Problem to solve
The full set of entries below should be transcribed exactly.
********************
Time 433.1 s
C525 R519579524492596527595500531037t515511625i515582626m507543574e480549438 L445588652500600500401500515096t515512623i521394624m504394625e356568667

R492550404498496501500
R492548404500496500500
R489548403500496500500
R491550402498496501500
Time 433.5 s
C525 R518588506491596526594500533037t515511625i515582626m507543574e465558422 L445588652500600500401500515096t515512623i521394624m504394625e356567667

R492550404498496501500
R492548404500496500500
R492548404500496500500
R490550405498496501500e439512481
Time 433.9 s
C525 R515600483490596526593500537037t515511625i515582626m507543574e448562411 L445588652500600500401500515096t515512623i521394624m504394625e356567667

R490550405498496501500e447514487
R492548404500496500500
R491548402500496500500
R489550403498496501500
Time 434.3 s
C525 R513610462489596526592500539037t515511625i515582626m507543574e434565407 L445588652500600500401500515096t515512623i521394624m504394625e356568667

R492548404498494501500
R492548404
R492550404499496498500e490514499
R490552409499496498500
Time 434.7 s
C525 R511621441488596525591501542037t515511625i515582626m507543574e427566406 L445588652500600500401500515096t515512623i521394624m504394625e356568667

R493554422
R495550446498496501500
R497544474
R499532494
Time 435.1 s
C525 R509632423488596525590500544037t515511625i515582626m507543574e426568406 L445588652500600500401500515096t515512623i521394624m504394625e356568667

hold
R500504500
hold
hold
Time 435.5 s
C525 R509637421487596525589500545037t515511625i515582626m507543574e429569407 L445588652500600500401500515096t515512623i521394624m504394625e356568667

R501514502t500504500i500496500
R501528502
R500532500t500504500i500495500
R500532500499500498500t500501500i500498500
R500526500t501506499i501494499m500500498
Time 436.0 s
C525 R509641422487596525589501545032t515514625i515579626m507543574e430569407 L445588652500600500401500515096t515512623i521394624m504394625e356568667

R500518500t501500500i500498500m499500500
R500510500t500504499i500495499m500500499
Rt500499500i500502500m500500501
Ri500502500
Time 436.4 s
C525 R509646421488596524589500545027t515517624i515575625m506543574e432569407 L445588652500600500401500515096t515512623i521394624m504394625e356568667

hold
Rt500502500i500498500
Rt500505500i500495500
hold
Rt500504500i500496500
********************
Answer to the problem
Time 433.1 s
C525 R519579524492596527595500531037t515511625i515582626m507543574e480549438 L445588652500600500401500515096t515512623i521394624m504394625e356568667

R492550404498496501500
R492548404500496500500
R489548403500496500500
R491550402498496501500
Time 433.5 s
C525 R518588506491596526594500533037t515511625i515582626m507543574e465558422 L445588652500600500401500515096t515512623i521394624m504394625e356567667

R492550404498496501500
R492548404500496500500
R492548404500496500500
R490550405498496501500e439512481
Time 433.9 s
C525 R515600483490596526593500537037t515511625i515582626m507543574e448562411 L445588652500600500401500515096t515512623i521394624m504394625e356567667

R490550405498496501500e447514487
R492548404500496500500
R491548402500496500500
R489550403498496501500
Time 434.3 s
C525 R513610462489596526592500539037t515511625i515582626m507543574e434565407 L445588652500600500401500515096t515512623i521394624m504394625e356568667

R492548404498494501500
R492548404
R492550404499496498500e490514499
R490552409499496498500
Time 434.7 s
C525 R511621441488596525591501542037t515511625i515582626m507543574e427566406 L445588652500600500401500515096t515512623i521394624m504394625e356568667

R493554422
R495550446498496501500
R497544474
R499532494
Time 435.1 s
C525 R509632423488596525590500544037t515511625i515582626m507543574e426568406 L445588652500600500401500515096t515512623i521394624m504394625e356568667

hold
R500504500
hold
hold
Time 435.5 s
C525 R509637421487596525589500545037t515511625i515582626m507543574e429569407 L445588652500600500401500515096t515512623i521394624m504394625e356568667

R501514502t500504500i500496500
R501528502
R500532500t500504500i500495500
R500532500499500498500t500501500i500498500
R500526500t501506499i501494499m500500498
Time 436.0 s
C525 R509641422487596525589501545032t515514625i515579626m507543574e430569407 L445588652500600500401500515096t515512623i521394624m504394625e356568667

R500518500t501500500i500498500m499500500
R500510500t500504499i500495499m500500499
Rt500499500i500502500m500500501
Ri500502500
Time 436.4 s
C525 R509646421488596524589500545027t515517624i515575625m506543574e432569407 L445588652500600500401500515096t515512623i521394624m504394625e356568667

hold
Rt500502500i500498500
Rt500505500i500495500
hold
Rt500504500i500496500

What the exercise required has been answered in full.